Die Verbündeten
DISKURSPflanzen und Menschen in der Religion
Die Vorstellung, dass Pflanzen das „fremde Andere“ des Menschen seien, ist alt. Doch die Beziehung zwischen ihnen und atmenden Lebewesen ist unmittelbar – auch in der Genesis.
Die Vorstellung, dass Pflanzen das „fremde Andere“ des Menschen seien, ist alt. Doch die Beziehung zwischen ihnen und atmenden Lebewesen ist unmittelbar – auch in der Genesis.

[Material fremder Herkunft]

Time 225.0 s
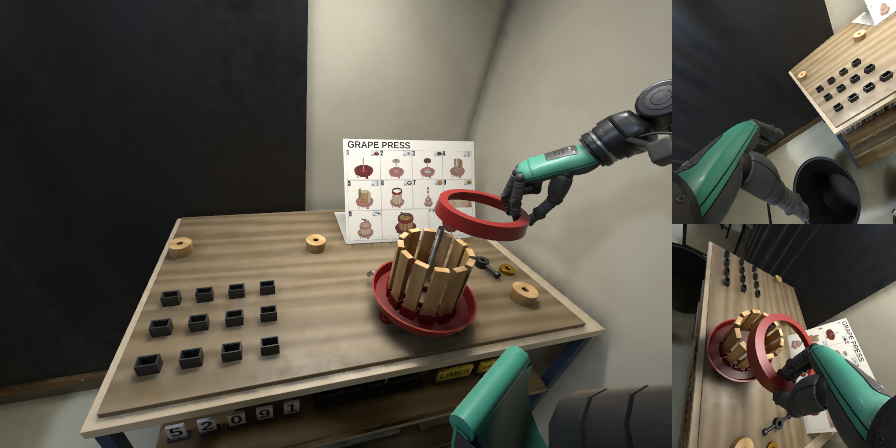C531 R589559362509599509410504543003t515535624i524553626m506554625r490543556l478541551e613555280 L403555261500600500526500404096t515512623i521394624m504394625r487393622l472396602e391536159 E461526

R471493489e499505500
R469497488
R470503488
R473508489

In der Stadt meiner Gymnasialzeit gab es am Bahnhof einen Platz mit rund zwanzig großen Linden, die da aus dem unversiegelten Boden wuchsen. Im heißen Sommer standen wir im Schatten der Bäume, aßen Eis aus der Konditorei und warteten auf den Bus nach Hause. Im Winter war der Platz optimal für Schneeballschlachten und andere Winterspiele. Irgendwann Ende der 1980er Jahre wurden alle Linden gefällt, um Platz für die Autobusse und einige wenige Parkplätze zu machen. Niemand mochte sich hier mehr aufhalten – im Sommer warʼs wie eine Bratpfanne, im Winter pfiff hier der Wind. Nach einigen Jahren pflanzte die Stadtverwaltung dann in die Betonwüste ein paar einsame Akazien, die mit ihren dünnen Blättern den Durchreisenden kaum Schatten geben.
Diese Geschichte entspricht einem Trend. In Österreich wurden in den letzten zehn Jahren rund 30 Fußballfelder pro Tag zubetoniert. Damit ist der Boden für Pflanzen und im Weiteren für das Lebendige verloren. Die Mentalität erinnert an eine kleine Bildgeschichte, die in der fernen Zukunft spielt: Ein Großvater geht mit dem Enkel auf einer Asphaltstraße spazieren. Schwarzer Block reiht sich an schwarzen Block. Plötzlich ruft der Enkel: „Da! Was ist das?“, und deutet auf ein kleines Pflänzchen, das sich aus einer Lücke im Asphalt ans Licht zwängt. Der Großvater stutzt, dann kommandiert er: „Ausreißen!“ Ein Pflanzenhasser, der selbst die Erinnerung an Lebendigkeit ausrotten will.